The course is designed for physicians, pharmacists, and health officials in hospitals, ministries of health, universities or private organizations, and those interested in improving formulary management and promoting rational use of drugs through drug and therapeutics committees (DTCs) and are in a position to provide training and technical assistance to other DTCs are invited to apply.
Applications and fees (2,200 USD, including accommodation and meals) are due no later than July 25, 2004 and there is a limit of 35 participants, so apply early. Please visit http://erc.msh.org/dtc, or email Dr. Paul Waako at pwaako@med.mak.ac.ug with copies to: Dr. Jasper Ogwal-Okeng at jogwal@utlonline.co.ug, Dr. Mohan P. Joshi at mjoshi@msh.org, and Sarah Paige at spaige@msh.org.

Managing Drug Supply for Primary Health Care - Training Course
Managing Drug Supply for Primary Health Care
October 18 - October 29, 2004
Amsterdam, The Netherlands

The course is organised by the World Health Organisation (WHO), International Dispensary Association (IDA), Le réseau Médicament et Développement (ReMeD), and Management Sciences for Health (MSH).
It aims to:

  • Expose participants to modern management techniques of drug supply systems and to teach how to apply those in their own specific situation.
  • Provide practical tools to decision-makers in essential drugs programs to improve their level of performance.
  • Exchange views and experiences between senior decision-makers.

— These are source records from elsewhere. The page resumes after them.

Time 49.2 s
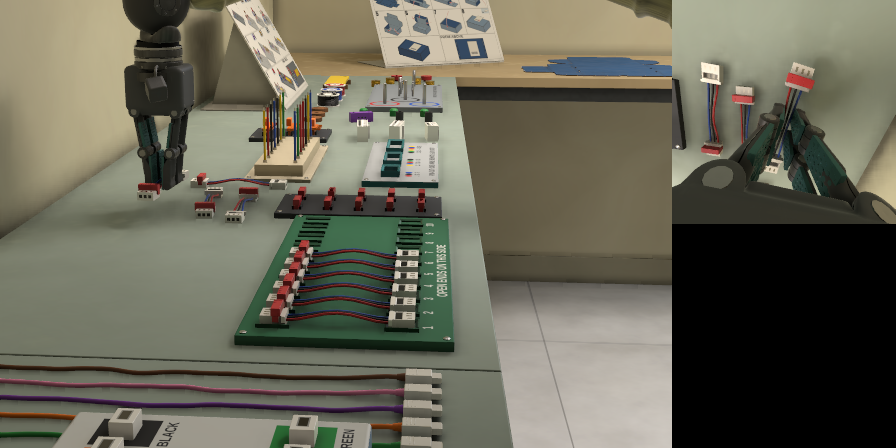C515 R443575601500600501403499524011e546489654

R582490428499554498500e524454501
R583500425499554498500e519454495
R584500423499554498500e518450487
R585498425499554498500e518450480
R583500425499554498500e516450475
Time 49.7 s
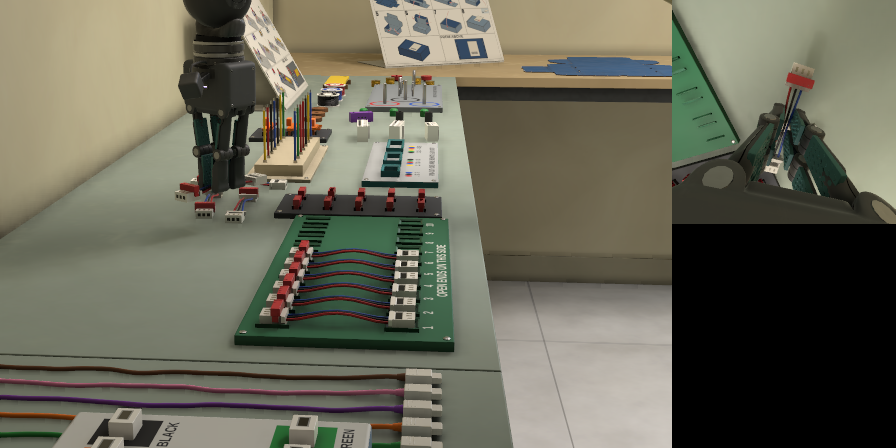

Applications and fees (3,500 EUR, including accommodation and meals) are due no later than August 15, 2004. Please visit http://www.ida.nl/en-us/content.aspx?cid=155 or email Ms Line Kreft at lkreft@ida.nl.

Global Fund Procurement Policy
The Global Fund has released the "Guide to Global Fund's Policies on Procurement and Supply Management". The guide is intended to clarify the policies to recipients of funds and their advisers. It will be followed by an accompanying document that will assist recipients and local funding agents to implement these guidelines. The document does not replace any existing guidelines, and should be used in conjunction with existing ones from WHO, MSH, etc.